For the first week of this new decade [i.e. January 3, 2010), I’ve chosen “A Woman of the Wrong Altitude” by Elaine Equi (Barrow Street, Summer 2007). Among many other pleasures the poem offers, it’s an antidote to any misguided New-Year’s resolution for self-improvement.
A Woman of the Wrong Altitude
Turbulence. Bad posture.
Air pressure falling
in the cabin’s head.
Islands lost somewhere.
Oily velour below.
Idle among
the industrial
music set to nonmusic.
Panic like a playing card
turned suddenly face-up.
-- Elaine Equi
There’s a music of the mind in this compressed and evocative poem, one filled with half tones, as phrases open into ripples of meaning. A reader must actively complete, through speculation and imagination, what each fragment of the collage portrait suggests. The title, for example, sets up the airplane trope that follows. It also invites speculation: who is the woman, and what might “the wrong altitude” be? The reader also hears the phrase “wrong attitude” lurking behind “wrong altitude” -– a phrase we associate with parental/social injunctions to improve. “Bad posture,” too, may invoke a childhood world of parental admonishment. But in addition, a reader must wonder, and begin to imagine, what that bad posture might be in the wider sense of an attitude toward life. Perhaps, too, these phrases evoke a sense of resistance, the resistance we feel as children when told to improve our attitude or posture.
There’s so much going on in this minimalist portrait. To choose another example, in stanza three, who is “idle” -– the woman being pictured, the poet or, by extension (as we read), the reader? The word “industrial” conjures up (again in the sparest way) a contemporary scene, the world we live in, and also suggests “industrious” -– the hardworking inhabitants of that scene, who contrast with the “idle” one, the woman portrayed, with her “wrong” altitude/attitude. At the same time the words of the stanza convey the poem’s subtle aural music, fully original and fully of the moment -– an “industrial / music set to nonmusic.” This music is resolutely non-lyrical.

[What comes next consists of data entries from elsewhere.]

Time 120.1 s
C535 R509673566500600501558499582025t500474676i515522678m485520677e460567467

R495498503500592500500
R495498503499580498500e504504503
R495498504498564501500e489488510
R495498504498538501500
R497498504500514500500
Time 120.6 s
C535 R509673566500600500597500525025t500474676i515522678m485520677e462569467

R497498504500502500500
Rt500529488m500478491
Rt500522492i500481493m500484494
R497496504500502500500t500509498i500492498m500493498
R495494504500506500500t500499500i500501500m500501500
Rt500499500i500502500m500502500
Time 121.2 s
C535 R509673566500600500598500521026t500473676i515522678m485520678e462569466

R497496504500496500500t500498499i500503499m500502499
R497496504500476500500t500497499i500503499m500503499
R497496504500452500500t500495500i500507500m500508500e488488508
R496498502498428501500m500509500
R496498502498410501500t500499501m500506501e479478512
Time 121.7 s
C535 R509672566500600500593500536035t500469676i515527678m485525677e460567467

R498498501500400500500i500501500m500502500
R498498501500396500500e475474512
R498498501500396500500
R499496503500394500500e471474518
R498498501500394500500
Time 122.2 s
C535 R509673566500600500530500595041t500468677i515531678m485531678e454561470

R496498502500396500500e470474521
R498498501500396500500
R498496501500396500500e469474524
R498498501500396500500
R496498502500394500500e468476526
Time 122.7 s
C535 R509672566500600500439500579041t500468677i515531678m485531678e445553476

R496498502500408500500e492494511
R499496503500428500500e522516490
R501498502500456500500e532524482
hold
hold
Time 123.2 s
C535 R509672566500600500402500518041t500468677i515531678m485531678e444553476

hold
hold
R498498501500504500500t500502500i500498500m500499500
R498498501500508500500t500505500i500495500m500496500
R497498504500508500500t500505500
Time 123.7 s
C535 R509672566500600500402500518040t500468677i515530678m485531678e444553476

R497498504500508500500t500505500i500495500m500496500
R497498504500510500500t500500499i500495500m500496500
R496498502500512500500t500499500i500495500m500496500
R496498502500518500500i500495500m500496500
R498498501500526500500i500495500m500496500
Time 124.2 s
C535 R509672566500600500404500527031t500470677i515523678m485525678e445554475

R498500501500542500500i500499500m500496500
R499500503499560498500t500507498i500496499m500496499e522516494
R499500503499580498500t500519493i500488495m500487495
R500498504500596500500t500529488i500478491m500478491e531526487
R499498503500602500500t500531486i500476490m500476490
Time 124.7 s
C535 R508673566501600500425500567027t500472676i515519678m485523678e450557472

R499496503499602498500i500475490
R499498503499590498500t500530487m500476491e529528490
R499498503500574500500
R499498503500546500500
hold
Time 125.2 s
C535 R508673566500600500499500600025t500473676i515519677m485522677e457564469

No familiar pattern of either stresses or sound echoes shows up. Vowel and consonant sounds do echo each other throughout the poem, but always unobtrusively, as in “posture,” “pressure,” “somewhere,” “velour.” The poem's rhythms are abrupt, staccato, imitating the emotional mood of the piece. Here mental and aural music merge. Fragments of details appear abruptly: “Turbulence. Bad posture. / Air pressure falling / in the cabin’s head.” The situation isn’t good. The reader is caught up along with the woman in this distressing psychological flight through moments of a life. The world is out there, but not much help. Islands below are “lost somewhere”, and nothing can be seen but “oily velour.” The poem ends as abruptly as it begins, with “Panic like a playing card / turned suddenly face-up.” Aural music and the music of the mind merge. Panic appears as suddenly in the poem as it does in life, as the ‘p’ sounds in the last stanza pop out at us.
I experience much pleasure in the wit and concision of this poem, even after several readings.